I am trying to create a regular expression that would detect an exact mismatch of a domain name between source and target.

For instance, I have “sitename.com”, “sitename.de”, “sitename.com.ca”, and “sitename.com.mx”.
I can easily enough find any mismatches to mismatches where “sitename.com” is not used.
For example, this detects if “sitename.de” is used in the source and not in the target:

Source: “((sitename.[a-z]{1,3})=1”
Target: -@1

However, because the last two (“sitename.com.ca” and “sitename.com.mx”) have “.com” in the name, Xbench considers them a match (even if I select “Match whole word” or I use the “End of word” regex (e.g., “sitename.[a-z]{1,3}>”).)

I’ve tried even creating a Key term list with the domain names, but it seems Xbench considers the second period (“sitename.com.XX”) the end of the word, so it is thinks “sitename.com” is the full match.

Any help here?
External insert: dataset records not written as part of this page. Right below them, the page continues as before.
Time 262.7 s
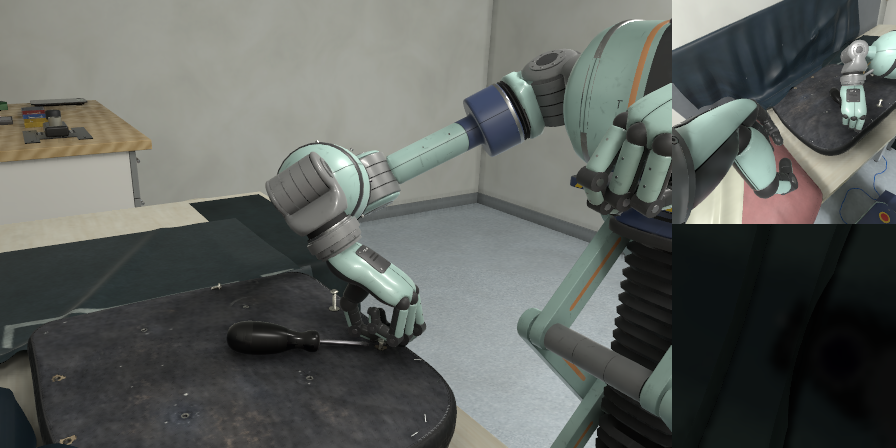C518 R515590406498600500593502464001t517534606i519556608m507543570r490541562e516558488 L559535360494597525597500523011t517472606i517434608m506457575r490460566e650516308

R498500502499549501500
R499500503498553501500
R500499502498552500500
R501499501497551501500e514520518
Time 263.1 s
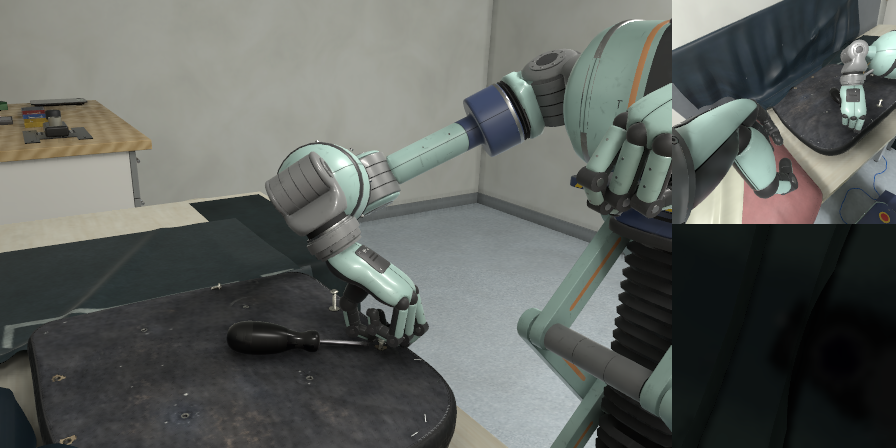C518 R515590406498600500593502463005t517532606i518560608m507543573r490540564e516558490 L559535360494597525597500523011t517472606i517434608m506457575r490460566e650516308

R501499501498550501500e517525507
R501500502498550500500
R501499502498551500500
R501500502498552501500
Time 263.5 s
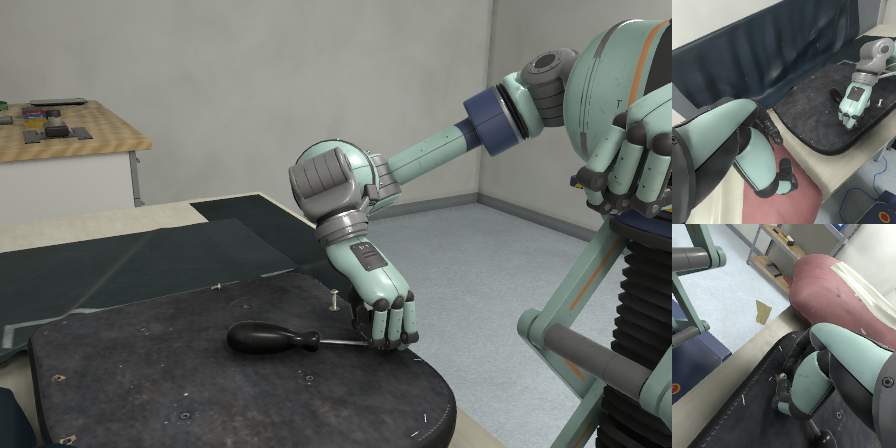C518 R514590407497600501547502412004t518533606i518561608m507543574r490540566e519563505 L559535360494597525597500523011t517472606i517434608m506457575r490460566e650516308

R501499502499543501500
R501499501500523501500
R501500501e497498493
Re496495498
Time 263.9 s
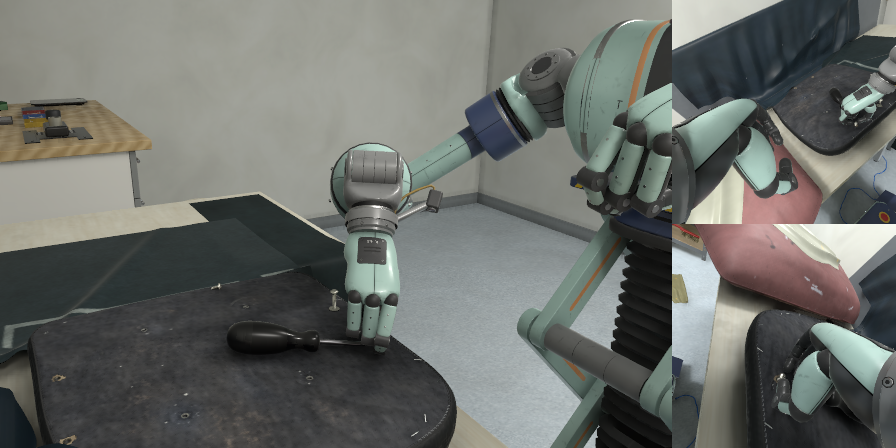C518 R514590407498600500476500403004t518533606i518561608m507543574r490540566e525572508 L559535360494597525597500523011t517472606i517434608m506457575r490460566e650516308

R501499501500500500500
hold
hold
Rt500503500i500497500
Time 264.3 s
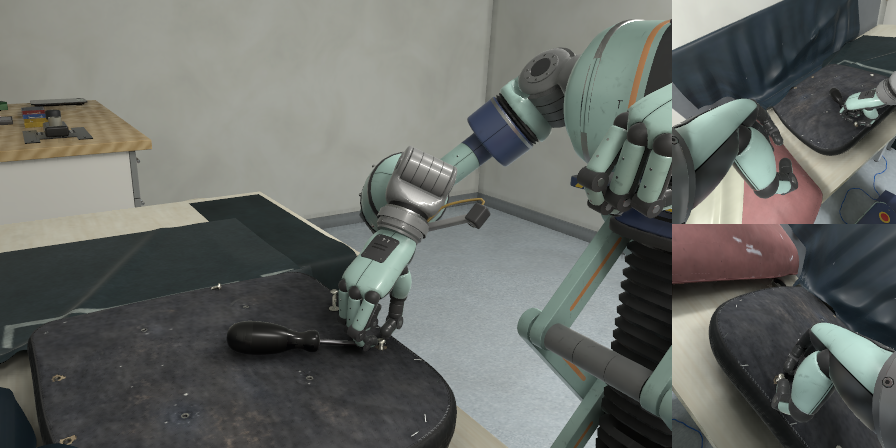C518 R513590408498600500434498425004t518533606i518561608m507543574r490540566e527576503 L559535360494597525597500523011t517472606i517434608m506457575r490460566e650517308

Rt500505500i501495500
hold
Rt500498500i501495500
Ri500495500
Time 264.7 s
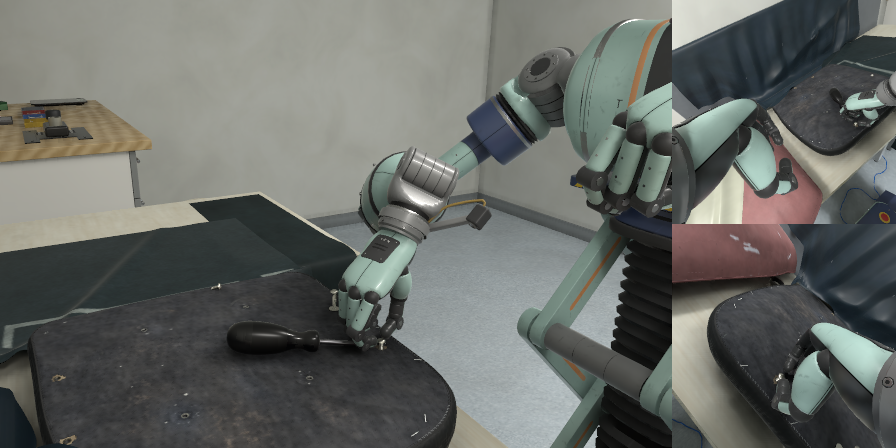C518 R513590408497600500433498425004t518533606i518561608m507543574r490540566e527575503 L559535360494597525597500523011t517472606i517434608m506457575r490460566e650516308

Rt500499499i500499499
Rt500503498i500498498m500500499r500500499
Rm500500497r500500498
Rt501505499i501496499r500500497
Thanks!

omartin · October 10, 2021, 9:49pm

Hi Luis,

I would use the following regex to find all those domain names:

Source: "(sitename((\.[a-z]+))+)=1"
Target: -@1

Search mode: regular expressions
Match Whole Word and PowerSearch: on.

By the way, replace sitename with the domain you want to find.

An alternative to get all site names, would be to change the source term to "([a-z0-9\-]{1,63}((\.[a-z]+))+)=1"

However, you may get too many false errors.

I hope this helps.

Best regards,
Oscar.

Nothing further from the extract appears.